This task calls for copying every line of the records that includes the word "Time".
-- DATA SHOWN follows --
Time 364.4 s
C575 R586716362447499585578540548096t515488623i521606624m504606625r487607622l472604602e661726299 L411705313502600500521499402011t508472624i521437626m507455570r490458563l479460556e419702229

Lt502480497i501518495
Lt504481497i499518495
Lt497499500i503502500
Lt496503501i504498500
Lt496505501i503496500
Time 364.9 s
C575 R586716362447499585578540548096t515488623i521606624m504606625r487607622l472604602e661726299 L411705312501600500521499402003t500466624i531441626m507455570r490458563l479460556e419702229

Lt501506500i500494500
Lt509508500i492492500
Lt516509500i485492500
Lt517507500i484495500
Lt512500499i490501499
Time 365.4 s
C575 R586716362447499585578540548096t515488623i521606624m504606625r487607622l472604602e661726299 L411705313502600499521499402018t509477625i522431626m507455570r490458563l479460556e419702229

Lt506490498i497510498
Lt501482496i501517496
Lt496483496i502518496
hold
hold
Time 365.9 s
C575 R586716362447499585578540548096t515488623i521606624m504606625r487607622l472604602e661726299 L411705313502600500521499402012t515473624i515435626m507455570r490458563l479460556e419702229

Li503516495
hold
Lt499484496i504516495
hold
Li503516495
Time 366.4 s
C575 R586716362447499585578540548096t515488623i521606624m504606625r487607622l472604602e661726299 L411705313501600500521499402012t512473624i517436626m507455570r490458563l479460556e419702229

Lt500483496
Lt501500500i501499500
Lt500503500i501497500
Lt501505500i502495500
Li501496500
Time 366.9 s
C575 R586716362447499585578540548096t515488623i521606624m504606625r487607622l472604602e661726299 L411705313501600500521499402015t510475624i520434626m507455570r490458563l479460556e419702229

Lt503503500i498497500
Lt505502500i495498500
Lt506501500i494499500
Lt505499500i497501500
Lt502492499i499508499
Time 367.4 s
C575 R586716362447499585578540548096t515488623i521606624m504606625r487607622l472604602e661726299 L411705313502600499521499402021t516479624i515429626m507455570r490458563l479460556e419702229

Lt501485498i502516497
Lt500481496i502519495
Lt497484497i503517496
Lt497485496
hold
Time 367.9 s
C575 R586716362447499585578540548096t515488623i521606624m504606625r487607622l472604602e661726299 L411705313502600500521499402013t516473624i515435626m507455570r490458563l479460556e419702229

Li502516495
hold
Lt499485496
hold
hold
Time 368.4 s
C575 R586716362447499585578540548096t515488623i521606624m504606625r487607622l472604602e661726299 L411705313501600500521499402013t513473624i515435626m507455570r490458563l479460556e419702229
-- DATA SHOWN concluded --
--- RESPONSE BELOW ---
Time 364.4 s
Time 364.9 s
Time 365.4 s
Time 365.9 s
Time 366.4 s
Time 366.9 s
Time 367.4 s
Time 367.9 s
Time 368.4 s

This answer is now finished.